Grateful Dead – Live/Dead

Live/Dead

Grateful DeadLive/Dead Warner Bros.-Seven Arts 2WS-1830 (1969)


Live/Dead was the Grateful Dead’s first live album and is still one of their greatest. The group was at its peak and a classic lineup was still intact: Jerry Garcia, Bob Weir, Phil Lesh, Bill Kreutzmann, Mickey Hart, Tom “T.C.” Constanten, and Ron “Pigpen” McKernan. Supposedly released to pay off a debt to their record company amassed when recording Aoxomoxoa, Live/Dead has since proved its own worth many times over.

The Dead in the late 1960s were more comfortable with themselves as a band than in earlier years. They had a symbiotic relationship going where each member’s contributions sparked even more creative output. Three songs in the middle of this double-disc album are a good as any Grateful Dead on record (the myriad of bootleg material included). “Saint Stephen,” “The Eleven,” and “Turn On Your Lovelight” capture the Dead at their most daring and impassioned. I think just those three songs alone make this album well worth a listen.    There is something almost sinister about this album that seems to have only really surfaced here, never to return.  That’s a shame.  While there are other good (even very good) live Dead albums, this is one of the few to have any of the anarchistic flavor of the late 60s. Into the 70s and beyond, when Dead live sets started coming out without almost a kind of regularity, the emphasis on easygoing songs seemed to take attention away from the abandon of pure performance.

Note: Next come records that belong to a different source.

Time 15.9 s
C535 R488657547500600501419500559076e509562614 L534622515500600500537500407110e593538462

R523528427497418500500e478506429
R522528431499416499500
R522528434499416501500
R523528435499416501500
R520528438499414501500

On the other hand, this album feels like it goes just beyond their previous releases.  Where earlier Dead studio albums (with the exception of the live/studio hybrid Anthem of the Sun) tried too hard to be something they weren’t, Live/Dead is more direct and to the point.  It makes the case for the Grateful Dead being one of the great live rock bands of the late 60s. This is the album that established the Dead’s reputation as a fan’s band. It avoids pretentiousness by simply showcasing the music that enthralled their fans at live performances. Too often live material is a note-for-note rehash of what you’ve already heard, and little more than a way to bilk die-hard fans for a few more dollars. This was almost unthinkable for the Dead (overlooking many ill-conceived post-1973 diversions). Early on, they seemed to have made music to have fun themselves. Taking chances wasn’t optional. Live/Dead is a glimpse into a time when things weren’t perfect but the essence of the feeling had lots of potential. Though it marked the end of the Dead’s early period–they next moved to a country-rock style–the album is fluid and unapologetic.